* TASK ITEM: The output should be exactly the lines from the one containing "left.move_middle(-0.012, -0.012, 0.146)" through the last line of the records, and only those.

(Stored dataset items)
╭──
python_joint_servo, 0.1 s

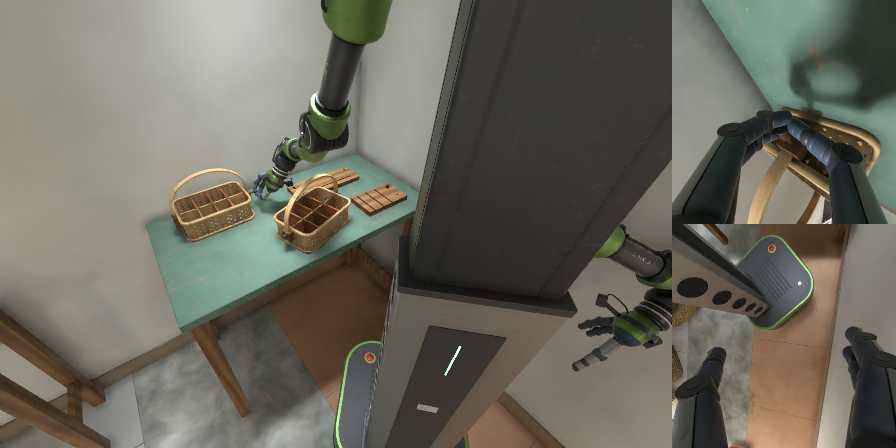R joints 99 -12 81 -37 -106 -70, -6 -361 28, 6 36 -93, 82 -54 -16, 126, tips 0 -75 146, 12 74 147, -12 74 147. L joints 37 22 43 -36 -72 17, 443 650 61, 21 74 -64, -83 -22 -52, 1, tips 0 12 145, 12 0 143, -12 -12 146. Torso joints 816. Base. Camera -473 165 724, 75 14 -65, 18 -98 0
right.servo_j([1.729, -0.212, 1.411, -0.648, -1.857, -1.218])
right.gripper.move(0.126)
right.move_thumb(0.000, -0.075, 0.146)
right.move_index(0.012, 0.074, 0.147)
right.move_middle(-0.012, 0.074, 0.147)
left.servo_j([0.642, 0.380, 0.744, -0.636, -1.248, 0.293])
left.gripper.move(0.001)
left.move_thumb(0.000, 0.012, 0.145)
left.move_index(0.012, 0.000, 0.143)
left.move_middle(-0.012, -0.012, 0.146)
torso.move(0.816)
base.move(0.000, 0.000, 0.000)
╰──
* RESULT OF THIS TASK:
left.move_middle(-0.012, -0.012, 0.146)
torso.move(0.816)
base.move(0.000, 0.000, 0.000)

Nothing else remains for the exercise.